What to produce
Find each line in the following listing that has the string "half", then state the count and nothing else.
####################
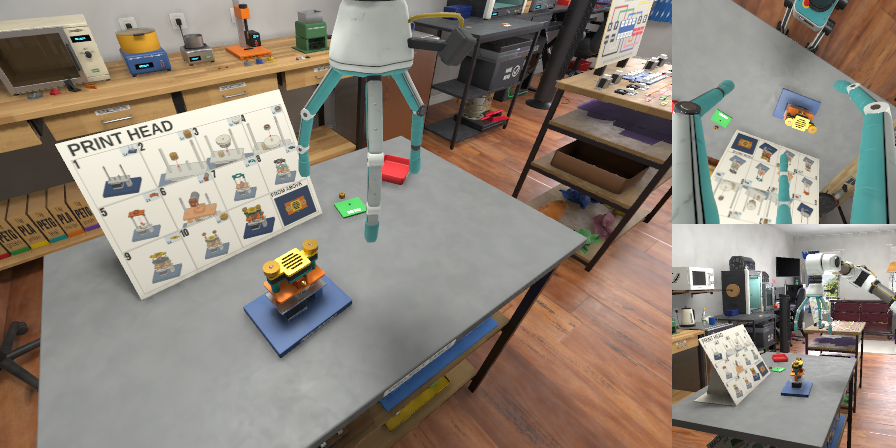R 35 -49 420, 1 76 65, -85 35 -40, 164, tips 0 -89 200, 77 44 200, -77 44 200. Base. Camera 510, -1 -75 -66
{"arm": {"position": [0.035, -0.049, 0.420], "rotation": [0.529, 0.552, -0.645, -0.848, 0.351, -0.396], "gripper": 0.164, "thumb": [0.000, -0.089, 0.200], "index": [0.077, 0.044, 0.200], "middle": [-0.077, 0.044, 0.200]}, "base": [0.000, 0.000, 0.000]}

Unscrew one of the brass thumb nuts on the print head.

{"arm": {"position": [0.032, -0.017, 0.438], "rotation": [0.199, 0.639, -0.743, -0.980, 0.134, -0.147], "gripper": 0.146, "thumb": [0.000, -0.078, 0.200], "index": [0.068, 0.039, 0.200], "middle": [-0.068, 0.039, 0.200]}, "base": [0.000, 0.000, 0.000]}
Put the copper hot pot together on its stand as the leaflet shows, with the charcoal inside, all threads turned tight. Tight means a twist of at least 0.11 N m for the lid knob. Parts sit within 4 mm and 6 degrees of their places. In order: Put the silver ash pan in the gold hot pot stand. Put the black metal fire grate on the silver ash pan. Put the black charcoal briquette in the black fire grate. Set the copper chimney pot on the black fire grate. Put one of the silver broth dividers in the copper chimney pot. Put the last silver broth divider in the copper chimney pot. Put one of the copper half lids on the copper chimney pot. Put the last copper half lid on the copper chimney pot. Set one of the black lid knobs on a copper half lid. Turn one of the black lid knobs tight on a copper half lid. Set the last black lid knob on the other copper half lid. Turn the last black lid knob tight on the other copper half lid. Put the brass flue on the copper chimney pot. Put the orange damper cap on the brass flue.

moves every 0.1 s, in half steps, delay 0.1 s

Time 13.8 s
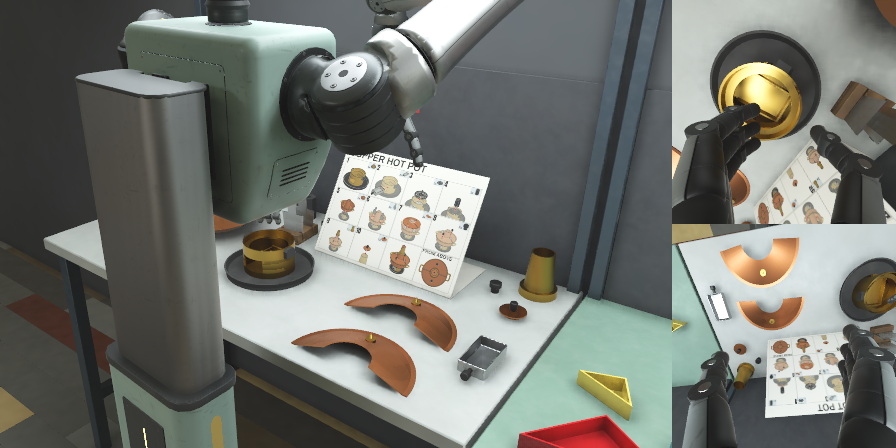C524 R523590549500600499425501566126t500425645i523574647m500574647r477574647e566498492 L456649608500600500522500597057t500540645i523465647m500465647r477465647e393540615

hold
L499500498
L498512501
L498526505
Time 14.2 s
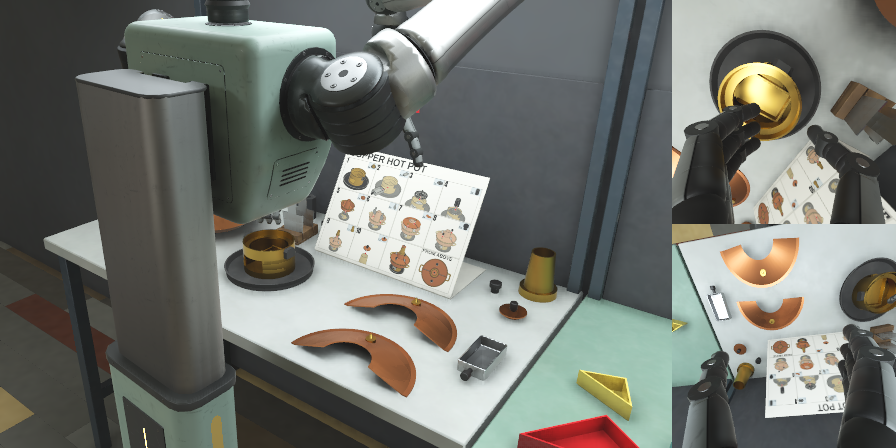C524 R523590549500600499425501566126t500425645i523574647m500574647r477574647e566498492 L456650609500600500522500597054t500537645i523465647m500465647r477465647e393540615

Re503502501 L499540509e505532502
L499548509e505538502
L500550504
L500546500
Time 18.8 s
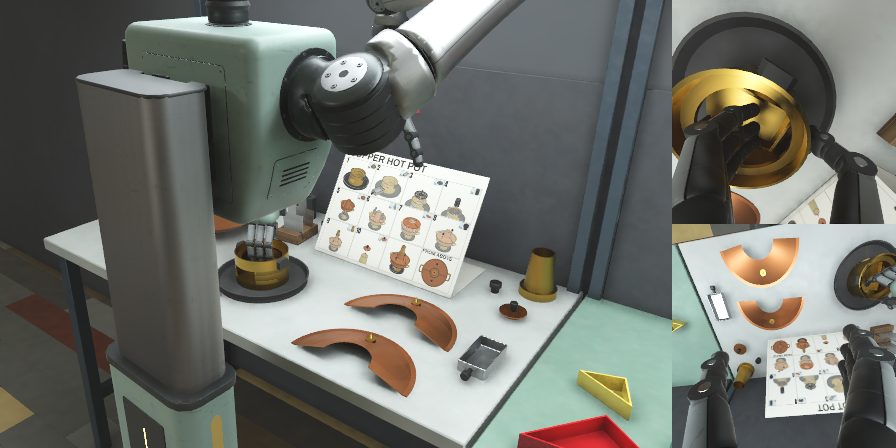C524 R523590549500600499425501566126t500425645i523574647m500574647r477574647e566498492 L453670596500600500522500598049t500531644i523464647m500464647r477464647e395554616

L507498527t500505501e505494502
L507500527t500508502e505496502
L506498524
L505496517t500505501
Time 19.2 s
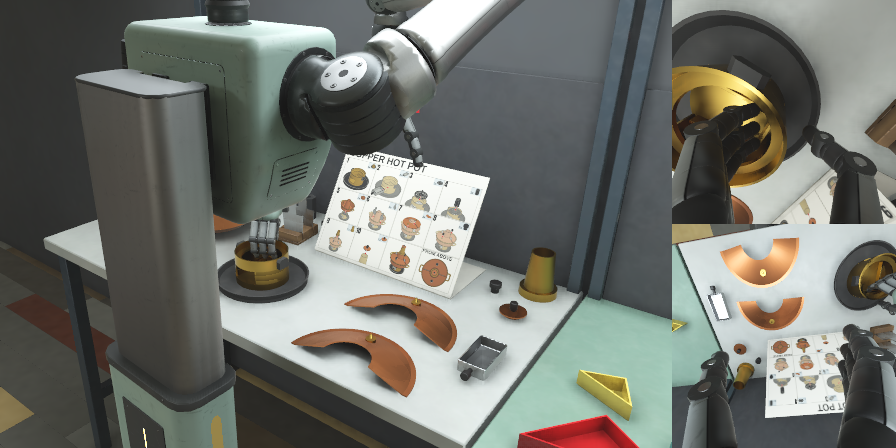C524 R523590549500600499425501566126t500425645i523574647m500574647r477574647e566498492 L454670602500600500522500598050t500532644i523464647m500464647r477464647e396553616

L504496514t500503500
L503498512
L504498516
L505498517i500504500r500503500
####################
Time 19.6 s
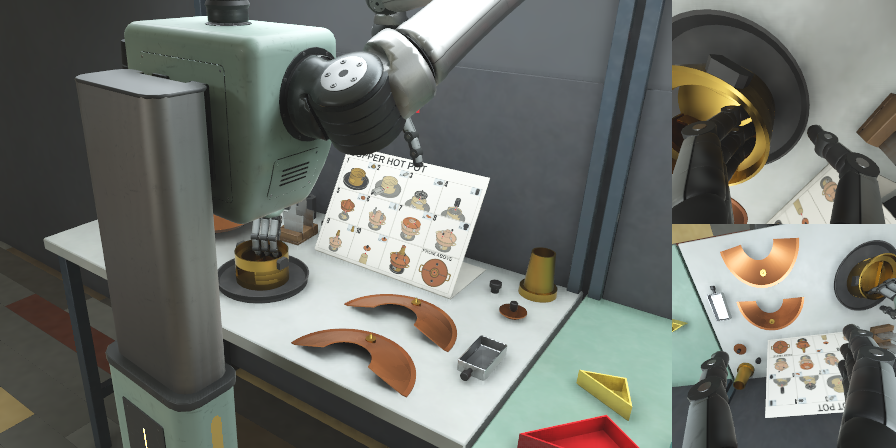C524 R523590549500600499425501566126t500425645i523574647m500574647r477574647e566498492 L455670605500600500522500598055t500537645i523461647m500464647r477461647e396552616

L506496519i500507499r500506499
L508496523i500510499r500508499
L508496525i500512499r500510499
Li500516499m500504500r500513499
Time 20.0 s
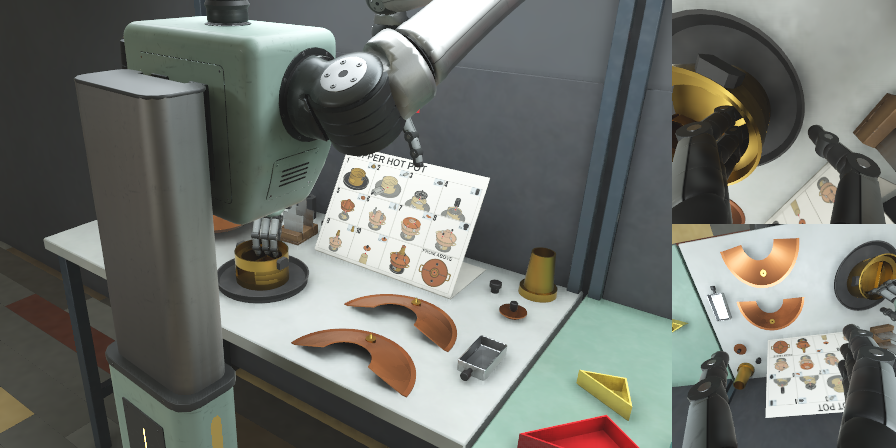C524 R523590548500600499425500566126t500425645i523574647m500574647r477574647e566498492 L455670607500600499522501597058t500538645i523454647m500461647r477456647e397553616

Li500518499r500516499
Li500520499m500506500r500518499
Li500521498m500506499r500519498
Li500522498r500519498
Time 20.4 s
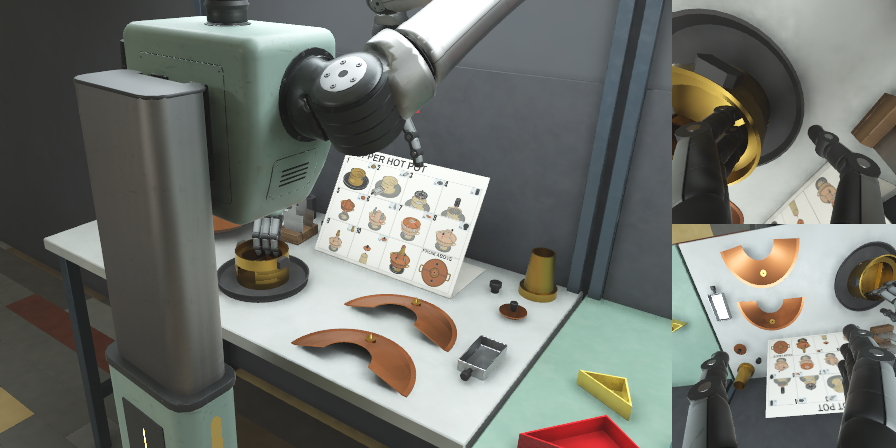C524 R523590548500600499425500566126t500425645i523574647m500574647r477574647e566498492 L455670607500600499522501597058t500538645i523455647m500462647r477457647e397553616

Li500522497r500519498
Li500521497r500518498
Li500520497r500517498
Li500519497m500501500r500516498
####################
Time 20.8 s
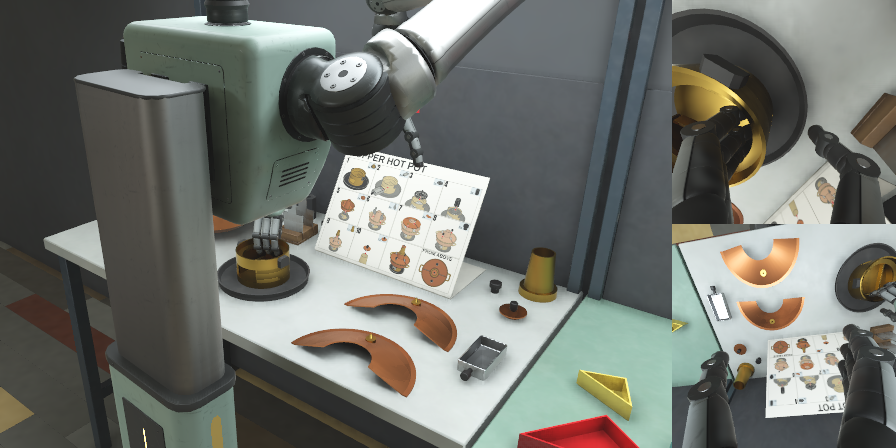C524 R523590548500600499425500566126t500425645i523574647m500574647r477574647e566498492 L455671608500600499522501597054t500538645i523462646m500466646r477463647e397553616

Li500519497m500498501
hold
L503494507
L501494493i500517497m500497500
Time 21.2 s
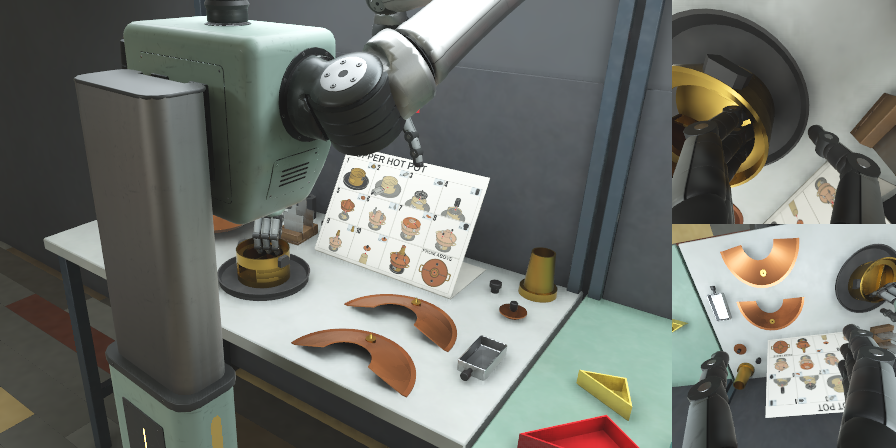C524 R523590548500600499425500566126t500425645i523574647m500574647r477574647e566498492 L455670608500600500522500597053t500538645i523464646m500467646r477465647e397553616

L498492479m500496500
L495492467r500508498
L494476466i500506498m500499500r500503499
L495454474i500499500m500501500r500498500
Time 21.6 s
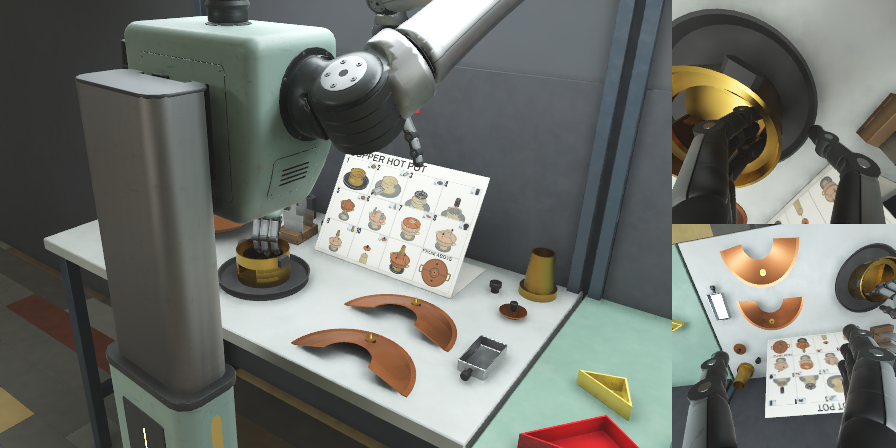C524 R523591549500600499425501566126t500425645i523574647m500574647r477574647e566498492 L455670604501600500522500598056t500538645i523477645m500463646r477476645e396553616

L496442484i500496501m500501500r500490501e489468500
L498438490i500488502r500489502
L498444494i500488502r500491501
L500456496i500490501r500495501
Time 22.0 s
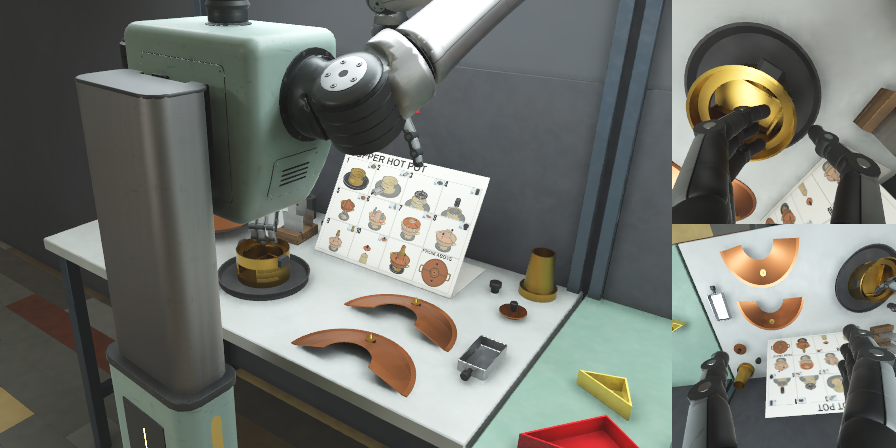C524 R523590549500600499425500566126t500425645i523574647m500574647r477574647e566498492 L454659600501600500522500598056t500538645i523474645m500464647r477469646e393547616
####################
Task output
2